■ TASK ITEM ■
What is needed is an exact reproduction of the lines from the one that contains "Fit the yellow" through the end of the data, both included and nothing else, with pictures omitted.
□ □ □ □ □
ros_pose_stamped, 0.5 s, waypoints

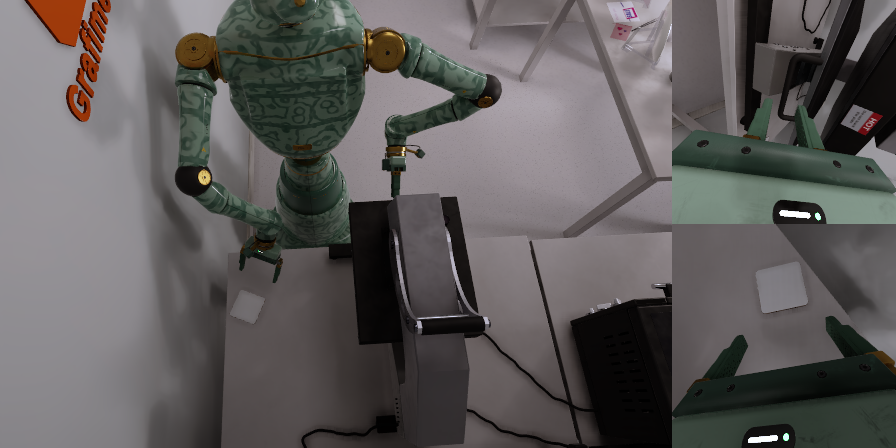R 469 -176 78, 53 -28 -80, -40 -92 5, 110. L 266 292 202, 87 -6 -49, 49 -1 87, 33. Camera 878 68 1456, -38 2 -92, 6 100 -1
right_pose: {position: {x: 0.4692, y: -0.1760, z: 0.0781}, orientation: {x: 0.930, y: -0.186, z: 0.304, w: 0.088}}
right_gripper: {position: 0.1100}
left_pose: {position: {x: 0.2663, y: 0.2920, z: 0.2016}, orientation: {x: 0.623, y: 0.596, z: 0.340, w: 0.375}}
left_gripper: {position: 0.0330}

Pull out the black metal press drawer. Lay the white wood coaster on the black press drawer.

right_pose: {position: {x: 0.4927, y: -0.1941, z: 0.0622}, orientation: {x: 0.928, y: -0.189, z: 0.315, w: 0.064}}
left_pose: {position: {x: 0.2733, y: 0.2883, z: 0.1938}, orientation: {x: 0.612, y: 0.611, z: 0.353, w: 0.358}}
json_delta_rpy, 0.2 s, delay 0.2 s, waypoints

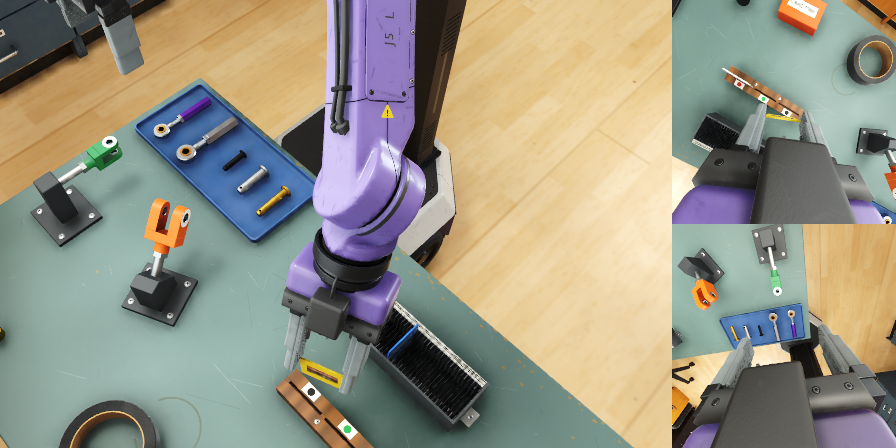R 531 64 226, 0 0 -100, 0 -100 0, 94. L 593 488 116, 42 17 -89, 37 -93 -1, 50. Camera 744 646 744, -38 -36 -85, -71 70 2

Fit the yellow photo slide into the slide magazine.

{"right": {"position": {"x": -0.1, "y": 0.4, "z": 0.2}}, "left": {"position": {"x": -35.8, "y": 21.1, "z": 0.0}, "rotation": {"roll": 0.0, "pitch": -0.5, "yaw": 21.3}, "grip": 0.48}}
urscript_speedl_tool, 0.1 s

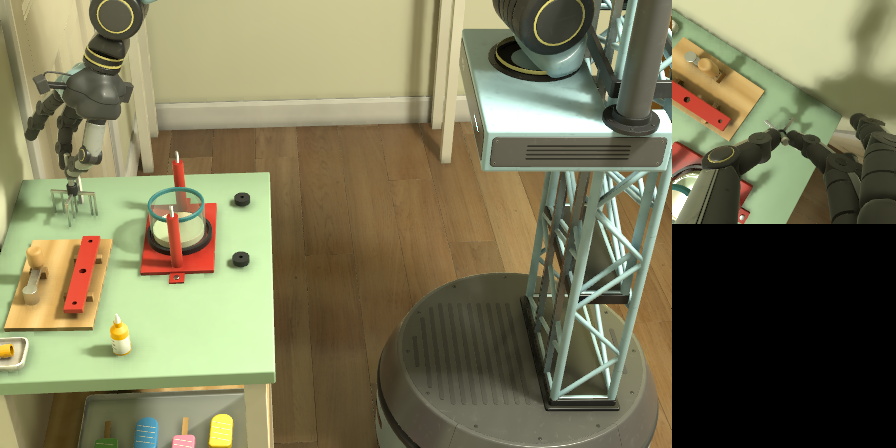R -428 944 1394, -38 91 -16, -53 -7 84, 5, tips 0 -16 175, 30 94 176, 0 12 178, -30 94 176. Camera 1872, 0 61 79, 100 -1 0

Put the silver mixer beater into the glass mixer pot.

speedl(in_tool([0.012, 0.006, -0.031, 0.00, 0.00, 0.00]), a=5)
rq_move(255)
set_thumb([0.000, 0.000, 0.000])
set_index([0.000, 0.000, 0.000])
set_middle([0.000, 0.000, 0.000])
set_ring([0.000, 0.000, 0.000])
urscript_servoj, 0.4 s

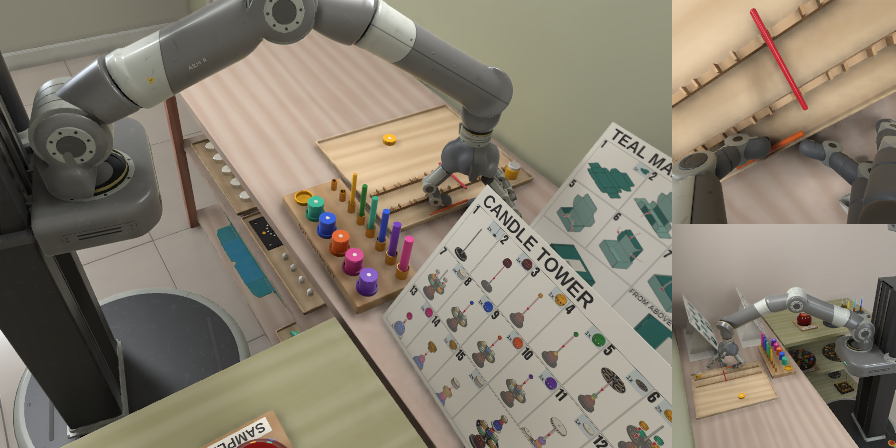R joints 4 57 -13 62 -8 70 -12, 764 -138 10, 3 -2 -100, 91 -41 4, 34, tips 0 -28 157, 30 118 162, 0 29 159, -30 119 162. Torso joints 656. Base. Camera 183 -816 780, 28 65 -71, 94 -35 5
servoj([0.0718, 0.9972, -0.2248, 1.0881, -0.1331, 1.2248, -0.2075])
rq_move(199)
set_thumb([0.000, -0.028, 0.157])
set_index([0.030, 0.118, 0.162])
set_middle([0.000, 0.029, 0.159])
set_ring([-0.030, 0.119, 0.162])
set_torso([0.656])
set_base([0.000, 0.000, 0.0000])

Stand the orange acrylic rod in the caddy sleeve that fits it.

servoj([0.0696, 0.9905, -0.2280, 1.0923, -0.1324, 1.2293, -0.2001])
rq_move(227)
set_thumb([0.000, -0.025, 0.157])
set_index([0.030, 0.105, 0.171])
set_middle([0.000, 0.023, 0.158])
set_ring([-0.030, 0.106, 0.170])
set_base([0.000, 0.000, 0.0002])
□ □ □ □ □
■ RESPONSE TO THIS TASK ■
Fit the yellow photo slide into the slide magazine.

{"right": {"position": {"x": -0.1, "y": 0.4, "z": 0.2}}, "left": {"position": {"x": -35.8, "y": 21.1, "z": 0.0}, "rotation": {"roll": 0.0, "pitch": -0.5, "yaw": 21.3}, "grip": 0.48}}
urscript_speedl_tool, 0.1 s

R -428 944 1394, -38 91 -16, -53 -7 84, 5, tips 0 -16 175, 30 94 176, 0 12 178, -30 94 176. Camera 1872, 0 61 79, 100 -1 0

Put the silver mixer beater into the glass mixer pot.

speedl(in_tool([0.012, 0.006, -0.031, 0.00, 0.00, 0.00]), a=5)
rq_move(255)
set_thumb([0.000, 0.000, 0.000])
set_index([0.000, 0.000, 0.000])
set_middle([0.000, 0.000, 0.000])
set_ring([0.000, 0.000, 0.000])
urscript_servoj, 0.4 s

R joints 4 57 -13 62 -8 70 -12, 764 -138 10, 3 -2 -100, 91 -41 4, 34, tips 0 -28 157, 30 118 162, 0 29 159, -30 119 162. Torso joints 656. Base. Camera 183 -816 780, 28 65 -71, 94 -35 5
servoj([0.0718, 0.9972, -0.2248, 1.0881, -0.1331, 1.2248, -0.2075])
rq_move(199)
set_thumb([0.000, -0.028, 0.157])
set_index([0.030, 0.118, 0.162])
set_middle([0.000, 0.029, 0.159])
set_ring([-0.030, 0.119, 0.162])
set_torso([0.656])
set_base([0.000, 0.000, 0.0000])

Stand the orange acrylic rod in the caddy sleeve that fits it.

servoj([0.0696, 0.9905, -0.2280, 1.0923, -0.1324, 1.2293, -0.2001])
rq_move(227)
set_thumb([0.000, -0.025, 0.157])
set_index([0.030, 0.105, 0.171])
set_middle([0.000, 0.023, 0.158])
set_ring([-0.030, 0.106, 0.170])
set_base([0.000, 0.000, 0.0002])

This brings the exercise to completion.